Mark McEahern marklists@mceahern.com
Fri, 10 Aug 2001 10:23:55 -0700


>If you have the need to parse Unicode strings, I'd recommend to encode
>them first. If you have an encoding declaration in the document, you
>should encode them using that declaration; otherwise you should encode
>them as UTF-8.

Yes, that's the wordaround I've been using:

	foo = u'<foo/>'
	foo = foo.encode('utf-8')
	fooDoc = parseString(foo)

By the way, I discovered a clearer demonstration of the problem:

	import xml.dom.minidom

	foo = '<foo/>'
	fooDoc = xml.dom.minidom.parseString(foo)
	fooXml = fooDoc.toxml()
	try:
	    fooDoc2 = xml.dom.minidom.parseString(fooXml)
	except TypeError:
	    print 'Round-tripping failed.'

>If you can come up with a patch that gets this right, it would be much
>appreciated.

Well, I noticed the error was happening in pulldom.py:

	  File "c:\python21\_xmlplus\dom\pulldom.py", line 316, in parseString
	    buf = StringIO(string)
	TypeError: expected string, unicode found

parseString looks like this:

	def parseString(string, parser=None):
	    try:
	        from cStringIO import StringIO
	    except ImportError:
	        from StringIO import StringIO

	    bufsize = len(string)
	    buf = StringIO(string)
	    if not parser:
	        parser = xml.sax.make_parser()
	    return DOMEventStream(buf, parser, bufsize)

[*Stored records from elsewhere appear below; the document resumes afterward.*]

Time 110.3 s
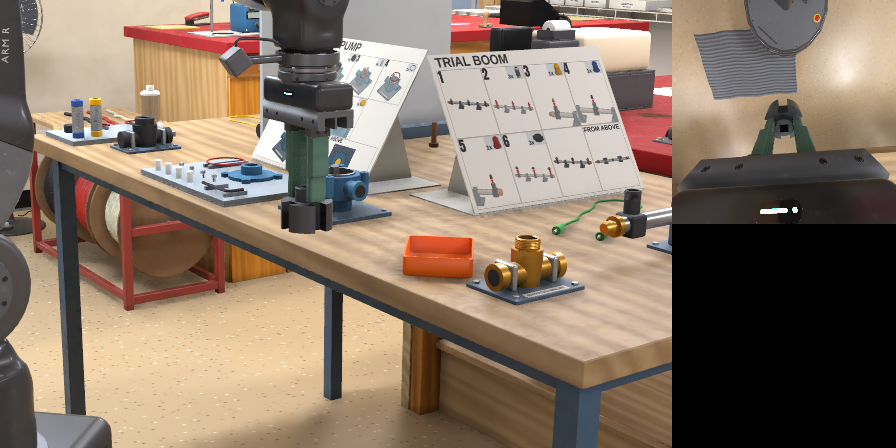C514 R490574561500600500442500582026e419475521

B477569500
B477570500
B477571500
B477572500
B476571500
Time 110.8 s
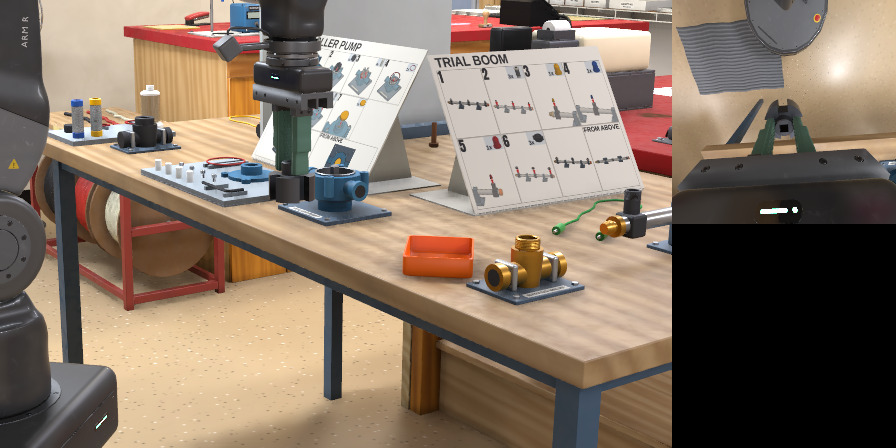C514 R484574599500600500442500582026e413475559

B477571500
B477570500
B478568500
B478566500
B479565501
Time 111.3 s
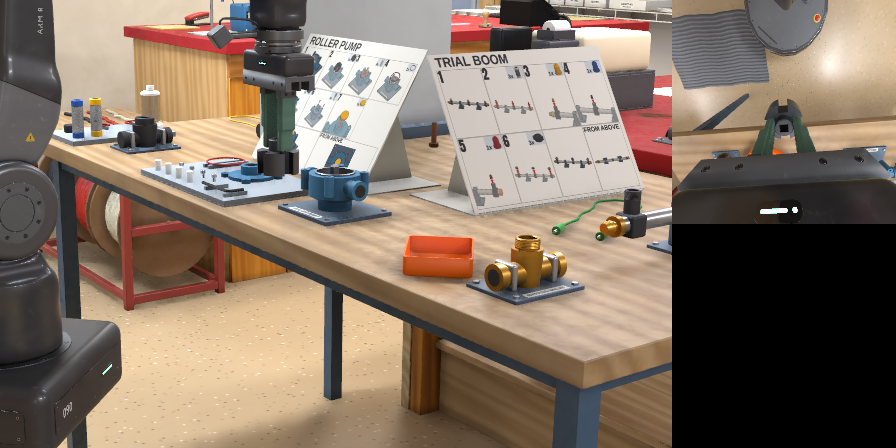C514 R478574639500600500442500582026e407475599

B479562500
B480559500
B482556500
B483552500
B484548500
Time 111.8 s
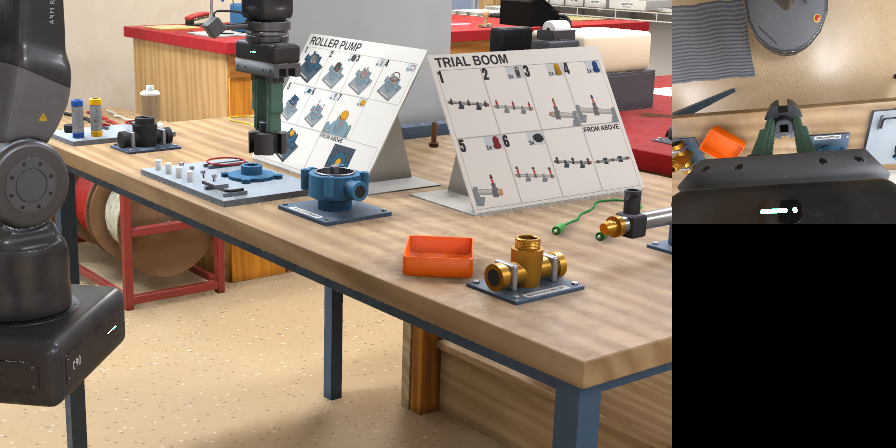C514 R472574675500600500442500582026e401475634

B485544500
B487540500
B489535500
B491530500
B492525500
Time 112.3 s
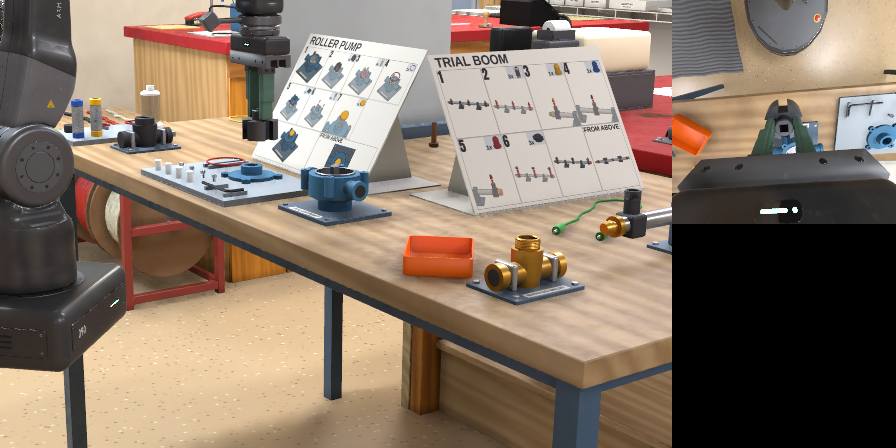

I thought, "Gee, what if I force this to use StringIO instead of
cStringIO..."

Guess what?  It worked without manually encoding the string as 'utf-8'.
Does that mean the problem is in cStringIO?  I guess I'm still not clear on
what the exact problem is.  Is it that cStringIO only accepts ... what?

Thanks,

// mark